Returning to the country’s geography, there are many references to Carmel. The leader of the liberation, Joseph Artigas, claimed the foundation of the city of Carmel in 1816.  Furthermore from the “Fort of St. Teresa” in the capital, there is a “Swamp of St. Teresa” in an area of marshes and three towns are named after our Saintly Foundress. According to a census in 2000 Uruguay has a population of 3,222,141.  The capital Montevideo, with its 1, 380,962, inhabitants has 41.6% of the total population, while the rest, 1,941,179 (58%) live in the interior. The population is ageing due to migration and a low birth rate.


Deprived of all vestiges of an indigenous people, of a native language, Uruguay seems to be suffering from the Melchisedek syndrome: “without father, nor mother, nor genealogy…” (Heb 7.3). What is its identity?  “This is the way we are…” the people reply.  The Uruguayan has an inveterate liberal tendency, influenced by the British, with a marked positivist and Masonic connection. Liberalism came here in 1813, 12 years before independence. The tradition endured since the independence movement was crushed, led by the catholic, Joseph Artigas (1748-1850).  For the first time the “Frente Amplio” party leads the political life of the country.


The Church has been separated from the State since 1816.  It enjoys a certain freedom but without any privileges.  The wise Unamuno wrote with good reason: “Freedom is buried deep and grows from within, not from outside”. Believer or non believer, the people have a culture of respect, tolerance and freedom. A statistical study suggests that the catholic population of Uruguay is 52%, that 19% believe in a superior being, and 11% are atheists,…

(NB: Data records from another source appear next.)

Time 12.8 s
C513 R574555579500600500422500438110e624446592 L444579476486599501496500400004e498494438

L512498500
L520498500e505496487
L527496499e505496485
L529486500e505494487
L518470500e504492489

Montevideo is the most southerly capital in South America. In 1911 it became the location of the first Carmelite foundation.  There is the neo-gothic church of Prado, today a parish that has been temporarily returned to the archdiocese. Our present priory is called Saint Joseph of the Mountains in the Carrasco area, a vigorous parish sustained by the Carmelite Delegation.  Still in the capital, we have two carmels of Our Lady of Hope and Silence and Corpus Christi and St. Therese.  I was particularly interested in the impressive missionary record of St. Joseph’s parish. It has a parish community which is very much involved in the life and running of the parish. I cannot remember the last time I met a group of young people who were so aware of the missions: they were receptive; they had experience and were committed and had a great desire to do more.  These young people did so much already, giving up their time as well as money, and all on a voluntary basis. They must surely produce abundant fruits,…in fact, they can already be seen.


       Florida –


Florida is the name given to the city, but also to the Province and to the Diocese.  Its full name is ‘Floridablanca’, in memory of the Spanish count (1728-1808), a liberal politician during the reign of Charles III and Charles IV.  The fine road from Montevideo is 95 kms long and goes towards the centre of the country, traversing green undulating hills.  Florida is a city of 25,000 inhabitants. Its history goes back to what is called the “Treinta y Tres Orientales” (“33 Oriental heroes”). “Three Fundamental Laws” were approved, which declared “burn, invalid and for ever valueless” all the former links to foreign powers.  There is a solemn inscription of the left hand wall of the cathedral: “In this historical setting on 25th August 1825 was proclaimed and reaffirmed the basic sovereign right of the political and juridical existence of the Western People”.  With this declaration the independence of Uruguay was proclaimed.


The diocese was established in 1897. It was dedicated to St. Therese in 1931, and assumed the name of Florida, with a sanctuary dedicated to Therese in El Chamizo.  An altar in the cathedral is also dedicated to the holy Patroness of the Missions.  On the main altar the Virgin of the Thirty Three, the heavenly protector of the country, is venerated.  It is small, carved in Guarani baroque as  the stone comes from that part of Paraguay. The most popular saint is called Cono, ever since some Italian immigrants brought the statue in 1885 from Italy.  His feast is on 3rd June and is the biggest in the country.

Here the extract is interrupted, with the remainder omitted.